How PII Detection Works

flowchart TD
    A[User Question] --> B[PII Detection Step]
    B --> C{Presidio installed?}
    C -->|no| D[Skip detection]
    D --> G[Continue workflow]
    C -->|yes| E[Scan for PII entities]
    E --> F{PII found?}
    F -->|no| G
    F -->|yes| H{block_on_detection?}
    H -->|yes| I[Block query + audit log]
    H -->|no| J[Log warning + continue]
    J --> G
    style A fill:#2F5496,color:#fff
    style B fill:#4CAF50,color:#fff
    style C fill:#FF9800,color:#fff
    style D fill:#4CAF50,color:#fff
    style E fill:#4CAF50,color:#fff
    style F fill:#FF9800,color:#fff
    style G fill:#7B1FA2,color:#fff
    style H fill:#FF9800,color:#fff
    style I fill:#E53935,color:#fff
    style J fill:#4CAF50,color:#fff

Key Features

  • 🔍 Smart Detection: Scans user queries for 13+ PII entity types before SQL execution
  • 🚫 Configurable Blocking: Block queries containing sensitive data with customizable rules
  • 📊 Sample Data Validation: Proactive scanning of existing database data during initialization
  • 📝 Enterprise Audit Logging: Complete audit trail for regulatory compliance requirements
  • ⚙️ Granular Control: Entity selection, confidence thresholds, and redaction policies
  • 🔄 Graceful Degradation: Works seamlessly without Presidio installed (detection disabled)

Installation Requirements

PII detection requires the presidio-analyzer package:

# Install with poetry (recommended)
poetry add presidio-analyzer

# Or install with pip
pip install presidio-analyzer>=2.2.360

# Optional: Enhanced NLP models for better accuracy
python -m spacy download en_core_web_sm

Basic Configuration

# Enable PII detection as the first workflow step
workflow:
  steps:
    pii_detection: true          # Enable PII detection (default: false)
    # ... other workflow steps

# Basic PII protection setup
pii_detection:
  enabled: true                  # Master enable/disable switch
  block_on_detection: true       # Block queries containing PII (recommended)
  entities:                      # PII types to detect
    - "PERSON"                   # Names and personal identifiers
    - "EMAIL_ADDRESS"            # Email addresses
    - "PHONE_NUMBER"             # Phone numbers
    - "CREDIT_CARD"              # Credit card numbers
    - "US_SSN"                   # Social Security Numbers
  confidence_threshold: 0.5      # Detection sensitivity (0.0-1.0)

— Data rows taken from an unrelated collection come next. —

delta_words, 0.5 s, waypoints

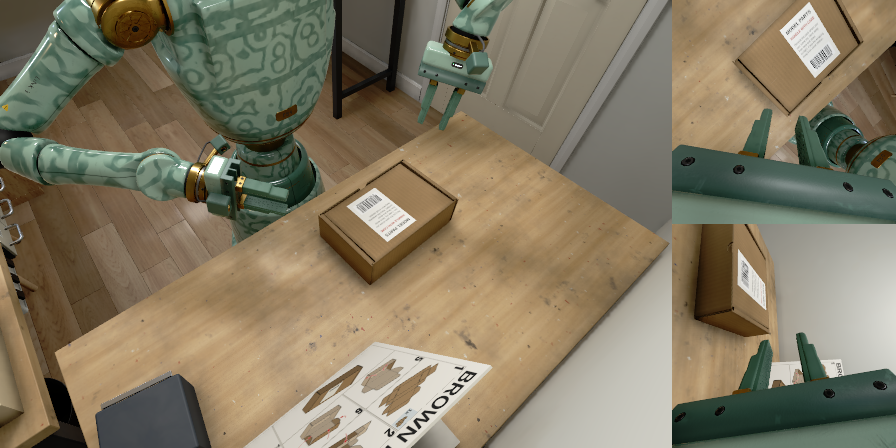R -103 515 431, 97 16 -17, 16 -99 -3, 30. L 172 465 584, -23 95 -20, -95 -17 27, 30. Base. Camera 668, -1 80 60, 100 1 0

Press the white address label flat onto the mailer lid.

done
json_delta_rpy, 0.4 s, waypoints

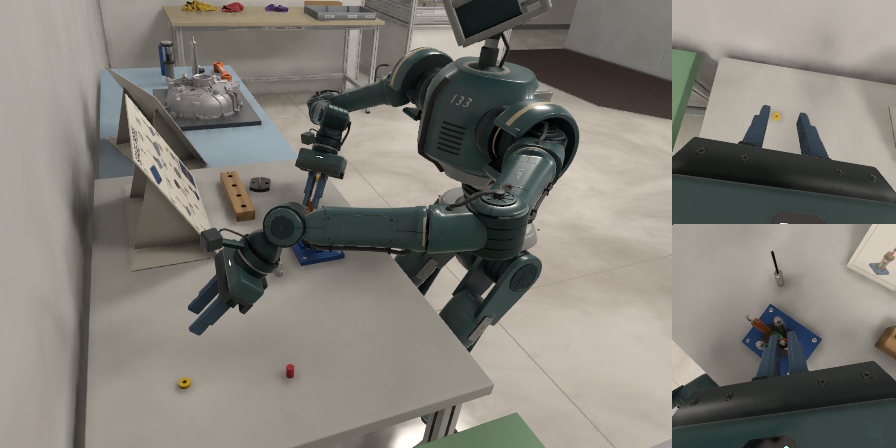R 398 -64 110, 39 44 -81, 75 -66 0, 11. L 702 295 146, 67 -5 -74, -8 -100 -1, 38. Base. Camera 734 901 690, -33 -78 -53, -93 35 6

Enterprise Configuration (HIPAA/GDPR Ready)

pii_detection:
  enabled: true
  block_on_detection: true

  # Comprehensive entity detection for regulatory compliance
  entities:
    # Personal Identifiers
    - "PERSON"                   # Names and personal identifiers
    - "EMAIL_ADDRESS"            # Email addresses  
    - "PHONE_NUMBER"             # Phone numbers
    - "IP_ADDRESS"               # IP addresses

    # Financial Data (SOX/PCI Compliance)
    - "CREDIT_CARD"              # Credit card numbers
    - "IBAN_CODE"                # International bank account numbers
    - "US_BANK_NUMBER"           # US bank account numbers

    # Government IDs
    - "US_SSN"                   # Social Security Numbers
    - "US_DRIVER_LICENSE"        # Driver's license numbers
    - "US_PASSPORT"              # Passport numbers

    # Healthcare (HIPAA Compliance)
    - "MEDICAL_LICENSE"          # Medical license numbers
    - "US_DEA_NUMBER"            # DEA registration numbers
    - "NPI"                      # National Provider Identifier

    # Location & Temporal
    - "LOCATION"                 # Geographic locations
    - "DATE_TIME"                # Dates and timestamps

  # Detection Sensitivity
  confidence_threshold: 0.3      # Lower = more sensitive (recommended for compliance)
  language: "en"                 # Detection language (default: "en")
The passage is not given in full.